On the other hand, I was born in 1953, which marked the midpoint between the first half of the Baby Boom and the second wave of Boomers who did not fare nearly as well. I first entered the job market after the 1973 energy crisis, which prompted the de-industrialization of America. I went to graduate school and hitchhiked around Europe and the American West. That meant I entered the job market in 1983, which was the year when our state’s unemployment rate soared to 8.4 percent, a 35-year high. During the next decade, the Reagan Administration’s Supply-Side Economics subsidized the killing of many good-paying, blue-collar jobs in Oklahoma and the rest of the nation.

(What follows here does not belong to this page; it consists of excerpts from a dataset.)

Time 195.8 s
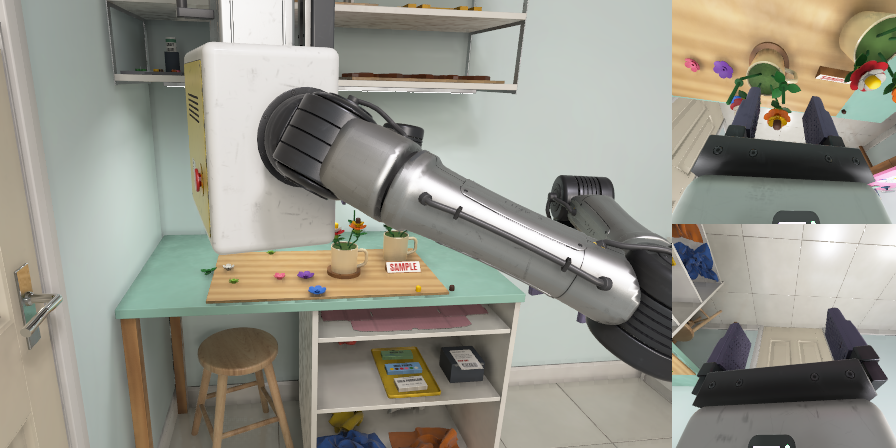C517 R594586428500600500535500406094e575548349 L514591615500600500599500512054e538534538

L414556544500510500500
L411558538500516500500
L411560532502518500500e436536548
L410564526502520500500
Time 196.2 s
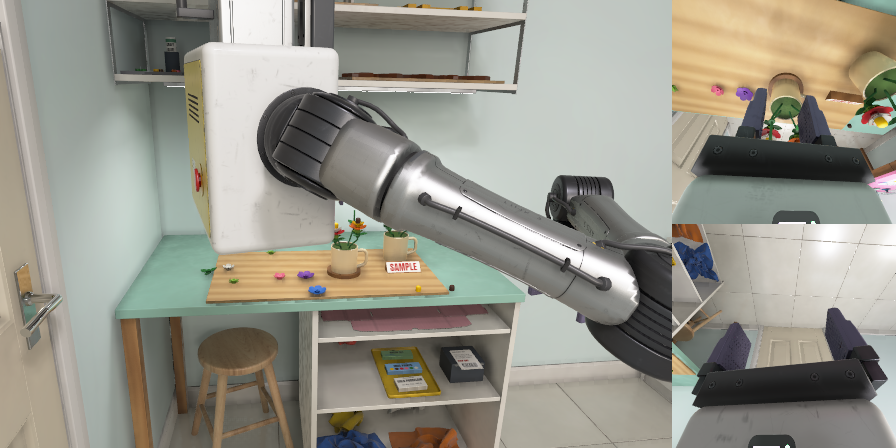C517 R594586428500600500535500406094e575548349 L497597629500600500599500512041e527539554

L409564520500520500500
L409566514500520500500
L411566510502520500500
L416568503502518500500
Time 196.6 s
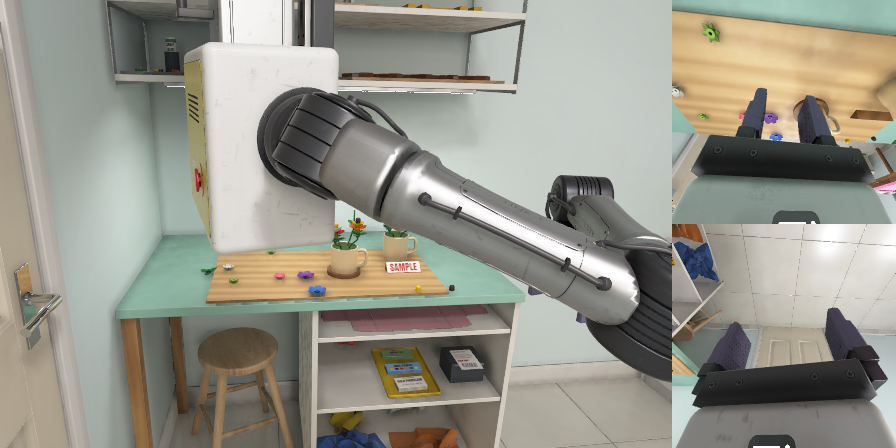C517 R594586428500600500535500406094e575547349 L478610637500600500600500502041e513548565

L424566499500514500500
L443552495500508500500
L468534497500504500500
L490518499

After nearly a decade of cobbling together up to five gigs at a time, I became an inner-city teacher. It turned out to be the best career I could imagine. Whenever I considered subsequent offers to shift over to more respected professional positions, I realized that none of them offered the adrenaline rush of teaching at John Marshall or Centennial.

Two paths to take

All of this leads to two completely different paths that we could take as a nation. This year’s Republican presidential campaign exemplifies the route to destruction. Middle-class voters can forget the numerous ways that their affluence was due to a partnership — federal programs ranging from the GI Bill to the social safety net supplemented their hard work. Whites, especially, can misinterpret the past and claim that their families pulled themselves up solely by their bootstraps. Downwardly mobile workers might engage in a Battle Royale, blindly striking out at others whom they blame for derailing the American dream.

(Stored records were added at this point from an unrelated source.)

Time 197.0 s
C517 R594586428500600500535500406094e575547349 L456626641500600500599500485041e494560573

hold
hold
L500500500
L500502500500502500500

Or, as Derek Thompson writes in The Atlantic, Americans can reinvent our post-industrial world. We can embrace “communal creativity.” As Lawrence Katz explains in the article, an age of automated craftsmanship and artistry could unfold. The “Maker Movement” and 3-D printing could recreate artisanship. We could invest in a “digital WPA” as well as rebuild our physical capital. Rather than impose drill-and-kill education malpractice on our students, we could borrow from a long heritage of apprenticeship and provide mentoring as well as safe spaces for young people to experiment. Full-service community schools could recruit millennials to help pioneer “green” education, project-based learning and, even, teach computer programming for America.

Restore the social safety net, build on unity

That being said, it is virtually inevitable that wages will continue to fall, and lifetime earnings will drop even more than they have during the last four decades. The percentage of Oklahomans in the job market is now lower than that of the bust years of the 1980s. If the number of hours per week drops enough and job-sharing works, the creative use of that time could be used for urban agriculture and other activities that will complement old-fashioned wages. It is hard to believe that this entrepreneurialism will be nearly enough, however, unless we restore the social safety net.

And that might be a key to our success: If Americans unite against those who would turn the clock back to Social Darwinism, that success could propel us forward. We could build on that unity to create dynamic and democratic shared spaces. We could retire the phrase “just a job” and turn our gigs and our careers into callings.